CRPSのタイプⅠでは神経損傷を認めず、タイプⅡでは神経症状を認めることがこの分類の大切なポイントになっています。


肩手症候群の原因

肩手症候群の原因は今のところ不明です。しかし、肩手症候群には特定の誘発要因があって、その進行に段階(グレード)があることが知られています。

誘発要因

肩手症候群は、下のような誘発要因によって発症するようです。
  • 脳梗塞後の肩の亜脱臼から拘縮
  • 頸部、体幹部の外傷に続発するだけではなく、頸椎椎間板ヘルニア、頸椎症
  • 外傷 (転倒して手をついたときなどに起こる手首の骨折;コーレス骨折)
  • 心筋梗塞、脳卒中、胃潰瘍などの大患の有痛性疾患
  • 脳血管障害後
  • バルビツレートなどのある種の薬の使用

グレード

また、肩手症候群は進行性の疾患であり、下記のような段階を踏むとされています。

第1段階
手に突然の広範囲にわたる浮腫と手の甲の圧痛、それに手の血管が狭窄するために手が青白くなる。
肩と手は特に動かすと痛む。手のX線画像では、ところどころに骨密度の減少した領域が認められる。
第2段階
手の腫れと圧痛が軽くなる。
手の痛みも軽度。
第3段階
浮腫、圧痛、痛みは消失するが、手の動きは制限される。
指がこわばってかぎ爪状になり、デュピュイトラン拘縮に似た症状を起こすために、手の動きが制限される。
この段階のX線像では、しばしば広範囲にわたる骨密度の減少が認められる。

肩手症候群の治療とリハビリ

医学的治療

肩手症候群の疼痛に対して、疼痛の程度に応じてコルチコステロイドの低用量経口投与が勧められています (脳卒中ガイドライン2015) 。コルチコステロイドによって少なくとも4週間は肩手症候群が改善するようです。

リハビリテーション

ミラーセラピープログラムが肩手症候群の痛みを改善するのに有用かもしれないといわれています (Moseley, Neurology. 2006; Cacchio et al., Neurorehabil Neural Repair. 2009; Cacchio et al., N Engl J Med. 2009) 。
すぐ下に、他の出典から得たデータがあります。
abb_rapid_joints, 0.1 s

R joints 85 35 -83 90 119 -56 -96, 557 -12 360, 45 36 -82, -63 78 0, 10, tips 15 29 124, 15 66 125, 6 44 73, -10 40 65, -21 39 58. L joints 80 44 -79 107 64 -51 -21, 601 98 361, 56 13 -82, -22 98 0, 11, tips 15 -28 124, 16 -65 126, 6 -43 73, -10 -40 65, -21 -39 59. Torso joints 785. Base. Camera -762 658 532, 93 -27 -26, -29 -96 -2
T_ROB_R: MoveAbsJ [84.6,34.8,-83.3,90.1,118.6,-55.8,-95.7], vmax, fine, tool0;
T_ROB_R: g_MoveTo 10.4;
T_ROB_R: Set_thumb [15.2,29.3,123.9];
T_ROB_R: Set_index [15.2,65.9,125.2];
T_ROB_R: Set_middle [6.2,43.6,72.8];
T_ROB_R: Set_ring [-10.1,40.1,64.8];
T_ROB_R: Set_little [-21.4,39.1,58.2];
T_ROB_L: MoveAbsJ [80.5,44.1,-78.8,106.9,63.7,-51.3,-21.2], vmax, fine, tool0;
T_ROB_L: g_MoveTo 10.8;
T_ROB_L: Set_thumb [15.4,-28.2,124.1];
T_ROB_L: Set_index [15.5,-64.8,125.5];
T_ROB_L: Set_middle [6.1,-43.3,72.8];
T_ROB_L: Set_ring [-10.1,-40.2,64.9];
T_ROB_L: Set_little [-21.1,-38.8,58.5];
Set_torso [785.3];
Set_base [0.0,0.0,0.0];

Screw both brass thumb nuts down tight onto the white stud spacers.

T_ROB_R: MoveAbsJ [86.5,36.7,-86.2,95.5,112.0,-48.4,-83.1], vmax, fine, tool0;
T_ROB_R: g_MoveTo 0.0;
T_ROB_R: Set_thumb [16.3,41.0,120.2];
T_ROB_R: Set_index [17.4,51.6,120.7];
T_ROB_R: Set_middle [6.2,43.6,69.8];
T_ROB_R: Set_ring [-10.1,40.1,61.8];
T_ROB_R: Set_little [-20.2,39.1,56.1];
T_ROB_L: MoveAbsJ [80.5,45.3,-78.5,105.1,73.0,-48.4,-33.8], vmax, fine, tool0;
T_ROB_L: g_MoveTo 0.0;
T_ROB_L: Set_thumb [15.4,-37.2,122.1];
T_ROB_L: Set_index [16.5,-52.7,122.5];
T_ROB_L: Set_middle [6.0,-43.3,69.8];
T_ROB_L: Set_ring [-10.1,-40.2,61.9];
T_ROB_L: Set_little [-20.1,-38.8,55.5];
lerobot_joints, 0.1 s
さらに、有酸素運動が肩手症候群(CRPSタイプ1)の痛みや症状を改善させるという報告もあります(Topcuoglu A et al., Top Stroke Rehabil. 2015,詳しくは「酸素運動は脳卒中後のCRPSタイプ1による痛みを改善させる」を参照してください)。

まとめ

残念なことに、今のところ肩手症候群がどのようなメカニズムで起こるのかわかっていません。また、臨床上、非常に一般的な症状であるのに対して、治療法や進行の予防法についてのエビデンスは不足しているようです。

さらに肩手症候群(CRPS Type Ⅰ)へのリハビリ加療についても、一定見解は得られていません。今後の研究でこれらのことが明らかになることが期待されています。

それでは皆さまの学習がよりいっそう充実することを願って。